Nulle part ailleurs qu’au Tourist Trophy, le transfert de responsabilité au pilote de participer à la course n’est plus engageant, même si dès qu’il pleut, la direction de course n’hésite pas à annuler les épreuves en cas de route piégeuse. A Assen, la décision de prendre la piste laissée à la discrétion des pilotes semble signifier qu’il leur faut accepter les risques inhérents à leur pratique… Il n’est cependant pas certain que ce transfert de responsabilité aille dans le sens de la sécurité, car même si un large bac à graviers est plus rassurant en cas de chute qu’un arbre ou un mur sur la trajectoire, le championnat du monde de vitesse compte son lot de blessures sérieuses. A la mi-saison, le bilan médical est lourd comme souvent en Grands Prix, et le phénomène d’aquaplanning dont se sont plaint les pilotes est bien réel. Il suffit pour s’en convaincre de revoir le spectaculaire accident qui a coûté une clavicule à Jorge Lorenzo en 2013. A Assen, Arón Canet a jeté l’éponge en Moto2, victime de saignements de nez trop importants à cause d’une veine endommagée, et Pol Espargaró a préféré soigner ses côtés brisées que de souffrir au guidon, une décision à rapprocher de celle de son coéquipier Marc Márquez, forfait pour se remettre de ses multiples blessures.
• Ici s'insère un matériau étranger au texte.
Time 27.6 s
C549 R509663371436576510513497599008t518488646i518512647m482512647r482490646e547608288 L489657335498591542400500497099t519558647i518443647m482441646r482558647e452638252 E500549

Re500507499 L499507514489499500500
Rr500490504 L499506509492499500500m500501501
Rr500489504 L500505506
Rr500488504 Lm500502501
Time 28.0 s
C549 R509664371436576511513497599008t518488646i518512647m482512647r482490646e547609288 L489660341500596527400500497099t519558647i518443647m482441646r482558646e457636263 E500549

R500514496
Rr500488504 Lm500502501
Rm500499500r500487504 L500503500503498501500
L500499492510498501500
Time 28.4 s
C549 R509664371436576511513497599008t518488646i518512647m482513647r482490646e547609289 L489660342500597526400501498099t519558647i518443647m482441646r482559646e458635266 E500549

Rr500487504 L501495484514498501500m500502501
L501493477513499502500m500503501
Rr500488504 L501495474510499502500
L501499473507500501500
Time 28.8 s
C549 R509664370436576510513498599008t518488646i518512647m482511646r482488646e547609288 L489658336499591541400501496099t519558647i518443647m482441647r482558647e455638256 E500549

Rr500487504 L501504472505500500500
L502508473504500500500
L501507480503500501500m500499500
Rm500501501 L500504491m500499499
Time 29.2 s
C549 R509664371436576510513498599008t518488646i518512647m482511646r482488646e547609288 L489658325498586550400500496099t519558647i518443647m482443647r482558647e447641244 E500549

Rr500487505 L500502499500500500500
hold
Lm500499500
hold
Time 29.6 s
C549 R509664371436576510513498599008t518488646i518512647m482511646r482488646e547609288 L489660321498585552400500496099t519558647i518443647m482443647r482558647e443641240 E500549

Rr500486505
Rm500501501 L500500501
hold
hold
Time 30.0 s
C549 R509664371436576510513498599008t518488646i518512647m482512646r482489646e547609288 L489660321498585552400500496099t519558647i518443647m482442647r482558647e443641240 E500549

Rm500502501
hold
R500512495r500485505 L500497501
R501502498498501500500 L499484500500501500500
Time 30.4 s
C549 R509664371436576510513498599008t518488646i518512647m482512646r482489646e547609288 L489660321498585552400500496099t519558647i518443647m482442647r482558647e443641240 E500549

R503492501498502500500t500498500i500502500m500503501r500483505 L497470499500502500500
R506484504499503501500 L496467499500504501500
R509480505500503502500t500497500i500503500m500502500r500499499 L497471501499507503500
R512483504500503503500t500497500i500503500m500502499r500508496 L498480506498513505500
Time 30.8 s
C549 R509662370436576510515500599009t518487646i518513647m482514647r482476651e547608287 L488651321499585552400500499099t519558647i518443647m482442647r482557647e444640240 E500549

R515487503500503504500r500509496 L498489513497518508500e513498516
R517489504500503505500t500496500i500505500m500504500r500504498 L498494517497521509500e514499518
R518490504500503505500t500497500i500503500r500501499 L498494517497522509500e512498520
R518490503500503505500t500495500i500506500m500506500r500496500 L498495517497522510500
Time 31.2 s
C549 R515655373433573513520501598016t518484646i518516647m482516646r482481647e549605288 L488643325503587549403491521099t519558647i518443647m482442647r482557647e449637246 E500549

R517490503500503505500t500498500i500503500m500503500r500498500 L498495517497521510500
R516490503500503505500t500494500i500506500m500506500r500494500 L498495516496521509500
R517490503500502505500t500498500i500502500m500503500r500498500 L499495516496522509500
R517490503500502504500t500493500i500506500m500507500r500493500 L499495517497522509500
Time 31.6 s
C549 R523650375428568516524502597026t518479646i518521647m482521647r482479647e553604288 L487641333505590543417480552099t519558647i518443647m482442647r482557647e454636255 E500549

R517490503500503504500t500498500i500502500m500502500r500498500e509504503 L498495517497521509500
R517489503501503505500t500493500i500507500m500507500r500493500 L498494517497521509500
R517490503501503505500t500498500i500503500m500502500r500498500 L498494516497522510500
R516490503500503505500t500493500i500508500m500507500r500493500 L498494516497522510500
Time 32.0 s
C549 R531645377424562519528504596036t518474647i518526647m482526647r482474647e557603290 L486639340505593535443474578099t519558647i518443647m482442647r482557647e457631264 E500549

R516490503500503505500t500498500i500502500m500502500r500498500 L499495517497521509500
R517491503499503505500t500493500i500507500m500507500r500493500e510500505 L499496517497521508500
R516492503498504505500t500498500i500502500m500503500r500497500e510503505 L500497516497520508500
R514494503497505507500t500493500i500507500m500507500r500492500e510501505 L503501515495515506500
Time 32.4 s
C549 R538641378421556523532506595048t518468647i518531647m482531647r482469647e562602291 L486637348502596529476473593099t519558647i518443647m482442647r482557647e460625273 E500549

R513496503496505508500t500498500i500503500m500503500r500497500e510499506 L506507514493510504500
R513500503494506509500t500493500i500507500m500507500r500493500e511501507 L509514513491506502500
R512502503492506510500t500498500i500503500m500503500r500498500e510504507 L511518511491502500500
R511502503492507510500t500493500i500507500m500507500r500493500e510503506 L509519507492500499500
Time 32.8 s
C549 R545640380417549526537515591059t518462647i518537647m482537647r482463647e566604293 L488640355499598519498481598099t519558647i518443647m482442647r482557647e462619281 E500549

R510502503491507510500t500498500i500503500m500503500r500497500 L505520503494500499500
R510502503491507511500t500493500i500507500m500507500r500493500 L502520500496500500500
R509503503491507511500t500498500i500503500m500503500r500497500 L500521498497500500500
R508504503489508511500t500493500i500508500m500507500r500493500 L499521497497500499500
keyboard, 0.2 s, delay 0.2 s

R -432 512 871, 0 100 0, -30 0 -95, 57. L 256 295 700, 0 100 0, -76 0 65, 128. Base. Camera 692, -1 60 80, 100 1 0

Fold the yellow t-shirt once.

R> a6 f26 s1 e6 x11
On notera que pour conclure de manière plus légère ce billet établissant un parallèle entre Tourist Trophy et MotoGP que la Covid a emporté avec lui la catégorie TT Zero, compétition réservée aux motos électriques initiée sur l’Ile de de Man, et ce bien avant que les Grands Prix ne mettent en place la catégorie MotoE garnie de machines propulsées par des batteries au Lithium. Malgré la volonté des organisateurs de l’ancestral TT de permettre aux technologies dites d’avenir de concourir, et en dépit des performances affichées par les machines sifflantes qui bouclaient le tour de l’Île plus vite que les side-cars (et plus vite qu’Agostini dans les années 70…), l’île des chats sans queue n’était pas encore prête pour le monde moderne. Ce bout de terre, qui a accueilli le premier parlement de l’histoire de l’humanité et qui résiste à la pression fiscale internationale autant qu’à la tutelle anglaise, entend continuer à faire courir des pilotes entre arbres et maisons à des vitesses déraisonnables. Peut-être précisément parce que ce n’est pas raisonnable.